Pangkalpinang (Antaranews Babel) - Gubernur Kepulauan Bangka Belitung, Erzaldi Rosman Djohan optimistis PT Timah Tbk menyepakati penetapan Kawasan Ekonomi Khusus Pariwisata di Kabupaten Bangka, sehingga akan mempercepat pengesahan KEK di daerah itu.

"Mudah-mudahan dalam waktu dekat ini Presiden Joko Widodo akan menandatangi KEK Pariwisata di Bangka," kata Erzaldi Rosman Djohan di Pangkalpinang, Sabtu.

Ia mengatakan proses penetapan KEK Pariwisata Bangka masih menunggu kesepakatan dengan PT Timah Tbk, karena ada kawasan KEK tersebut masuk wilayah izin usaha penambangan (IUP) perusahaan berplat merah itu.

"Insyaallah dan saya percaya PT Timah sepakat, sehingga dapat mempercepat pengesahan Kabupaten Bangka sebagai KEK Pariwisata pada awal tahun ini," katanya.

Menurut dia pembentukan KEK Pariwisata Kabupaten Bangka ini sudah final dan tinggal ditandatangani Presiden Republik Indonesia.

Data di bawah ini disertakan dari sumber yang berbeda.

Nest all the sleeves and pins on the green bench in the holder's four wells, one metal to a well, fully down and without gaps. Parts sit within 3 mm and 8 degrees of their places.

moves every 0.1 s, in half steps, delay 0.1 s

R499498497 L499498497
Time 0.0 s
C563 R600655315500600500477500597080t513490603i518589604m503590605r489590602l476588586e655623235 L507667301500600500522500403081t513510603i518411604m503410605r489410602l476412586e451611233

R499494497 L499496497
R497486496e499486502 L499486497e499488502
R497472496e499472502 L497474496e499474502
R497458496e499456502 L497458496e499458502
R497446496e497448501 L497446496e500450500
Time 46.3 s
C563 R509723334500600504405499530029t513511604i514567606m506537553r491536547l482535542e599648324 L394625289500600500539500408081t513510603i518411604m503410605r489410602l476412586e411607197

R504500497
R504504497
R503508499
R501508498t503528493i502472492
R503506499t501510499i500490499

"Mudah-mudahan dalam waktu dekat ini pembentukan KEK ini sudah ditandatangani, sehingga pemerintah daerah memiliki payung hukum untuk mengembangkan pariwisata di Pulau Bangka ini," ujarnya.

Wakil Bupati Bangka, Syahbudin mengatakan luas wilayah KEK Pariwisata ditetapkan 600 hektare mulai Pantai Rambak, Teluk Uber, Tanjung Pesona, Pantai Tikus, Pantai Rebo hingga Jembatan Baturusa yang menjadi kawasan wisata religi, sport tourism, agrowisata dan lainnya.

Menurut dia meskipun kawasan KEK yang akan ditetapkan tidak ada kegiatan penambangan di dalam IUP PT Timah Tbk, namun terdapat kegiatan penambangan bijih timah masyarakat di pantai pesisir kawasan tersebut.

"Kita akan segera berkoordinasi dengan PT Timah, penetapan KEK ini dapat segera ditandatangani presiden sehingga pemerintah daerah memiliki payung hukum dalam mengembangkan pariwisata dan kunjungan wisatawan ke daerah ini," katanya.